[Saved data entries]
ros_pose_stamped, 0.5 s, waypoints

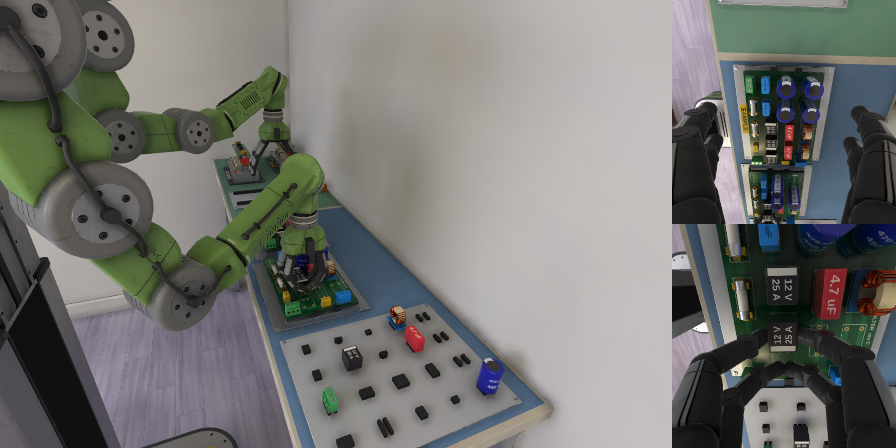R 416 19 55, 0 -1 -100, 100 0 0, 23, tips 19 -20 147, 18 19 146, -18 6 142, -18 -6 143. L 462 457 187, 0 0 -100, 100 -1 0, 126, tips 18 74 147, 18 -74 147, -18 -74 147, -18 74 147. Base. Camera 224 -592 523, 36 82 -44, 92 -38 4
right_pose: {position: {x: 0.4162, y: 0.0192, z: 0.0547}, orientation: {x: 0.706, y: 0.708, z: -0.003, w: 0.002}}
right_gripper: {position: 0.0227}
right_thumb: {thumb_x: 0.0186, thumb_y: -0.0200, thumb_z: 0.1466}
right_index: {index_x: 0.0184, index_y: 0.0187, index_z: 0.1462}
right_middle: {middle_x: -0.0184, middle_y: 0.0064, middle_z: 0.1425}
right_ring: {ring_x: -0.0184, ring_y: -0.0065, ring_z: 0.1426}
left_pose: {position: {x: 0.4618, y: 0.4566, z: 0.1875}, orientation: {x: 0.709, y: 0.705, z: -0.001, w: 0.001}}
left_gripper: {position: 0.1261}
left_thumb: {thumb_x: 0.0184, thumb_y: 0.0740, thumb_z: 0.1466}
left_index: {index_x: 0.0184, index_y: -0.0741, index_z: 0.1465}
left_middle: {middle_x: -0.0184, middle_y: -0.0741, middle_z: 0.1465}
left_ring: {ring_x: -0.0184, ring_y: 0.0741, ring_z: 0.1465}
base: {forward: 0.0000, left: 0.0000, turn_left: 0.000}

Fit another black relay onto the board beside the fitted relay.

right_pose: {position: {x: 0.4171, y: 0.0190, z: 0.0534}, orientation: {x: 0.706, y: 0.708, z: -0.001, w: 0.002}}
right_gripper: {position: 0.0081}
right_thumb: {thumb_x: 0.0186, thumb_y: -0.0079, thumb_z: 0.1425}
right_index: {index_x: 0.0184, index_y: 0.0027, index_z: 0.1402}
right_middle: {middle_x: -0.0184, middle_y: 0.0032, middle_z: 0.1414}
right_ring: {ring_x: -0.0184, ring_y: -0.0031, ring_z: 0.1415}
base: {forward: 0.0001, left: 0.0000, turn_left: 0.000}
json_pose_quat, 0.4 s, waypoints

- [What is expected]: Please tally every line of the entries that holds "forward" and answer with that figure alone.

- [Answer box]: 2